05
Evals & Observability
Evaluation is the production gate of AI systems: the discipline that catches regressions before your users do, and separates the few GenAI projects that ship from the many that stall.
Topics we expect - Eval-driven development in practice
- LLM observability and distributed tracing
- LLM-as-a-judge and human feedback loops
- Regression testing for non-deterministic systems
- Reliability engineering for AI features
We want to hear from: AI engineers, ML engineers, data scientists, and tech leads who run evals in production and can show how they changed engineering decisions.
06
Context & Memory Engineering
A large share of agent failures are context failures. Deciding what enters the context window, what gets retrieved, what gets remembered, and at what cost, has become an engineering discipline of its own.
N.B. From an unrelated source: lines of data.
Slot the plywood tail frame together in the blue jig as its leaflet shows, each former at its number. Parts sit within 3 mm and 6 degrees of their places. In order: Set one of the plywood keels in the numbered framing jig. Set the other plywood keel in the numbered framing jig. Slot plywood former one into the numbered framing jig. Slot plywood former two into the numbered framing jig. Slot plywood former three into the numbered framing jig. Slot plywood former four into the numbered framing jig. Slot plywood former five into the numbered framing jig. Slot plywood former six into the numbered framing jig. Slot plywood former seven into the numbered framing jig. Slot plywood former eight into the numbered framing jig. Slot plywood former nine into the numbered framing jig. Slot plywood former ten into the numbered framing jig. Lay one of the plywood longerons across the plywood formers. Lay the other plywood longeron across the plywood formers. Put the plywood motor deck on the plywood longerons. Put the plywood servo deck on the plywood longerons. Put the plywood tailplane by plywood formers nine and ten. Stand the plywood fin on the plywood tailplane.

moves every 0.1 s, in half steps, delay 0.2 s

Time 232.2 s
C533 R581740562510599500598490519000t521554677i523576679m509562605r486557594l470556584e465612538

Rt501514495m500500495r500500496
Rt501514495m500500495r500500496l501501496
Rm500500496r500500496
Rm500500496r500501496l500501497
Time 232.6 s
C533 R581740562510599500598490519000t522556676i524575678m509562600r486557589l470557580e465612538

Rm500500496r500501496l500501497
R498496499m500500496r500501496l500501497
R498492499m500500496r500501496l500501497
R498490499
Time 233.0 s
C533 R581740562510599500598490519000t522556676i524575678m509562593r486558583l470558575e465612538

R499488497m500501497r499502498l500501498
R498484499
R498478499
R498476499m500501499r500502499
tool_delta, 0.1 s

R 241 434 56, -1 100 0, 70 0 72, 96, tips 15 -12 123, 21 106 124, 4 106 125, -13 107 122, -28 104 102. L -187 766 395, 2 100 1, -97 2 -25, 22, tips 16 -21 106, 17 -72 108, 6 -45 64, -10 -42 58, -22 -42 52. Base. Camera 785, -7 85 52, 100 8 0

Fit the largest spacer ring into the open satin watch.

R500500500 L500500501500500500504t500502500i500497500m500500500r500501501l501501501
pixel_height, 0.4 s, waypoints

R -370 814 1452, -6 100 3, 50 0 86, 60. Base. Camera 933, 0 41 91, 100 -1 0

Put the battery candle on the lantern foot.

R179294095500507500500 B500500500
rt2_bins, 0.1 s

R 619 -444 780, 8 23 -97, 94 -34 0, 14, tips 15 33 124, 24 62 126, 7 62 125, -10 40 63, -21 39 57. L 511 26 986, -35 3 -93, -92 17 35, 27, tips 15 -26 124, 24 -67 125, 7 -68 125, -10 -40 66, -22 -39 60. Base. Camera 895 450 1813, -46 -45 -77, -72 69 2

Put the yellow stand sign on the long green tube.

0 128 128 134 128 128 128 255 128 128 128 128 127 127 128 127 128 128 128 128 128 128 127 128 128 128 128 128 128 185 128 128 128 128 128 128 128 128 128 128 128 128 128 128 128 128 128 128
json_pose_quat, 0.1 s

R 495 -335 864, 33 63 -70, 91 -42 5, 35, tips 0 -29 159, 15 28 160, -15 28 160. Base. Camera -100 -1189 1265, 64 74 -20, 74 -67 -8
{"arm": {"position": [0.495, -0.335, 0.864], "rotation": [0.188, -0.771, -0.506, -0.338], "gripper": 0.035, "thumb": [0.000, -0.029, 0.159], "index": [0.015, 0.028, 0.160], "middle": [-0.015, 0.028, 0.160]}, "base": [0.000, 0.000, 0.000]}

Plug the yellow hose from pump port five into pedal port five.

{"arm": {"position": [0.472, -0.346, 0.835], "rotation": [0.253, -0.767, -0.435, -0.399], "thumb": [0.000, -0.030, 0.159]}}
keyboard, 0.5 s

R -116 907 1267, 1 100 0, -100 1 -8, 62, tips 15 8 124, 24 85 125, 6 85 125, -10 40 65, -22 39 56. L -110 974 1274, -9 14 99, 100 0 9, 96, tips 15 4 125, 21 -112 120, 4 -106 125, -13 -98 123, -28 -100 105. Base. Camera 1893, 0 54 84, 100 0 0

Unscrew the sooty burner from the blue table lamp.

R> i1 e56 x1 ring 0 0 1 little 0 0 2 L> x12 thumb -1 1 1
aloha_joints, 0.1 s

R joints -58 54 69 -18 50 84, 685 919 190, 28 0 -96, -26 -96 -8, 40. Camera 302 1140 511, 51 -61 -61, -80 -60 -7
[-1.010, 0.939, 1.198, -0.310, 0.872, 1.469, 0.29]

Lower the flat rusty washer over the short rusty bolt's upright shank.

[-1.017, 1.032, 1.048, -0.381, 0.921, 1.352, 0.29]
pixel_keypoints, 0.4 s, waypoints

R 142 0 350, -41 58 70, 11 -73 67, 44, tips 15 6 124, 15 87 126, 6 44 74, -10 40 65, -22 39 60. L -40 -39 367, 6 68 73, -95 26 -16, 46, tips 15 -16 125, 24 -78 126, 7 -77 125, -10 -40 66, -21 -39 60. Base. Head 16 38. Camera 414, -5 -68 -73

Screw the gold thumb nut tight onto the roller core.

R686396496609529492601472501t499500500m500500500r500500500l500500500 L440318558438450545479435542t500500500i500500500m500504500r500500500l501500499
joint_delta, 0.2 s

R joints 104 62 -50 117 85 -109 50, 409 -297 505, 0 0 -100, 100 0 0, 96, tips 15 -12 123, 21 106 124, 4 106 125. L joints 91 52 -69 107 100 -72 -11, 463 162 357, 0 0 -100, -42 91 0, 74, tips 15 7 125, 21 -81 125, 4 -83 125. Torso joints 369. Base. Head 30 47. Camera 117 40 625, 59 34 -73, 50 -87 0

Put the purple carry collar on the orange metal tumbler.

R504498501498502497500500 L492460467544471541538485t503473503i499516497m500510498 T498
Topics we expect - Context design beyond prompt engineering
- Retrieval strategies: agentic retrieval, RAG evolutions, long-context trade-offs
- Short-term and long-term agent memory as an infrastructure component
- Cost / quality / latency arbitration in context design
We want to hear from: AI engineers, data scientists, and software engineers who build LLM systems and have hard-won lessons about what belongs in the context.
07
Agentic Architectures & Orchestration
Agent architectures that ship, and a clear-eyed look at those that should not have been built.
Topics we expect - Architectures of production agentic systems, end to end
- When you do NOT need multi-agent systems
- MCP and tool integration at scale
- Orchestration patterns, failure modes, and post-mortems
We want to hear from: AI engineers, software engineers, architects, and tech leads running agents in production, especially the ones willing to share what failed.
08
Security, Sovereignty & Cost Control
Keeping control of your AI systems: who they talk to, what they can do, where they run, and what they cost.
Topics we expect - Prompt injection in the real world, and defenses that hold
- Identity, least privilege, and accountability for agents
- The MCP attack surface
- Open-weight and European models: self-hosting as a control decision
- Taming inference costs: model selection, caching, routing, FinOps for AI workloads
We want to hear from: AI engineers, security engineers, platform engineers, CISOs, and CTOs who secure, localize, or pay for AI systems at scale.